I heard the unmistakable noise of an approaching animal about an hour before dark. My heart was beating about 250 times per minute as the animal approached at an agonizingly slow pace. Crunch…. crunch…. crunch…. It was emotionally taxing, and I was almost spent by the time the porcupine revealed himself to me. “You again!” I whispered in disgust. I’d followed him up the hill at the end of a hunt a few evenings prior and introduced myself, so I knew he was in the area. A friendly guy, but an introvert for sure – reminded me of me. He climbed up a tree twenty yards to my right and settled in somewhere higher up, leaving me and my heart rate a chance to settle down.
Not long after the visit from the porker, a deer started blowing way down the hill from me. On and on it went, but who knows why. I figured it was just another one of those nights where our paths didn’t quite cross. So close.
But then I heard the first faint crunch of a hoof stepping onto frozen leaves. Then another, and then another. This sound was coming from a different direction than the deer blowing. That one was down to my left, this one down to my right. There was no mistaking this noise. It was a deer, maybe more. The leaves were so crunchy that I could have had time to eat three sandwiches, write a few emails, clean my gun and take a leak, but I didn’t. Instead, I got into position and waited as they slowly approached, my trigger finger ready for action.
I was sitting in a small strip of scrubby pines and hemlocks. Behind me was an open hardwoods, and below me was more scrubby evergreens with crisscrossing old logging roads, the kind with trees starting to grow in them. There was snow in the open areas on the logging roads, but not in the surrounding ground that was under the canopy of the evergreens. I’d be hard pressed to squeeze a shot off that was more than fifty yards in that stuff, but thanks to the patchy snow I could see movement long before the open shooting lanes directly in front of me.

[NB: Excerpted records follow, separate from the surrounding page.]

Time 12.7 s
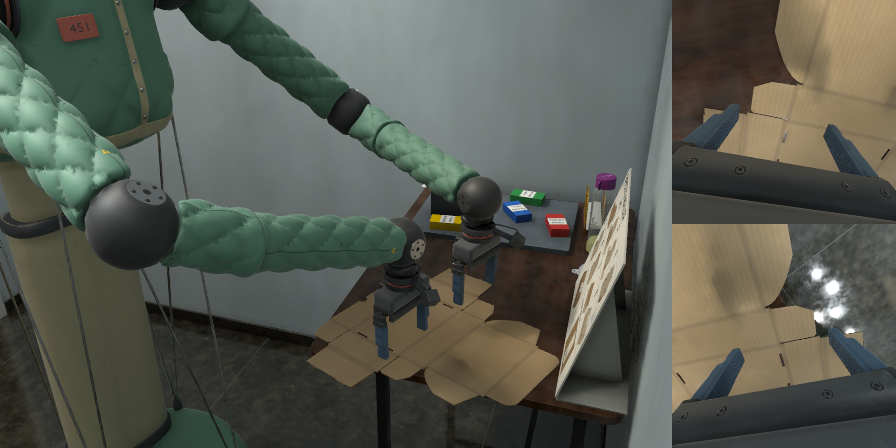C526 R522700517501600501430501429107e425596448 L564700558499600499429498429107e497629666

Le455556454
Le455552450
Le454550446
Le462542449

Finally, I saw some legs moving on the snow-covered road. It was a doe, but I could tell there were more deer behind her. My heart jumped at the thought that it could be the big boy I’ve been waiting for and the reason I’d passed a doe on opening day of muzzleloader. It wasn’t to be. Two more bald headed cervids appeared, and despite my best attempts, I could not grow a set of antlers on any of them. The choice before me was clear. I could either shoot a doe with twenty minutes of doe season left, or I could pass again with hopes that I’d have a few more opportunities at a buck. With the Vermont season in full swing and more limited time than normal to hunt this year, I decided to shoot when I had my first chance.
The lead doe cautiously walked along the trail below me about thirty-five yards away. I used the first two shooting lanes to confirm that she was indeed an adult deer. Shooting little ones is super embarrassing, and I try to avoid that if I can. When she stopped broadside in the last lane, I squeezed the trigger.
Dad called me when he heard the shot. “How close was that to you?” he asked.
“Pretty darn close,” I said as I picked up the casing laying beside me.
He made it to me just as darkness set in and we located the deer about thirty yards down the hill. It’s always fun to be out with my dad, especially when one of us fills a tag!
So, my firearms season in New Hampshire has come to a close. I’m always slightly disappointed when I fill a tag and feel like I could have done better. I’m happy with the doe and to have some fresh meat in the freezer, and at least now I can continue hunting since I brought home some venison as my wife demanded, but it just feels like I left something out in the woods. Like a big set of antlers, for instance. I suppose it’s time to rededicate myself as only a big buck killer now that I’ve shot another doe.
It’s back to Vermont for me. The season is open for one more week, but I probably only have a hunt or two left in my schedule. How is your season going?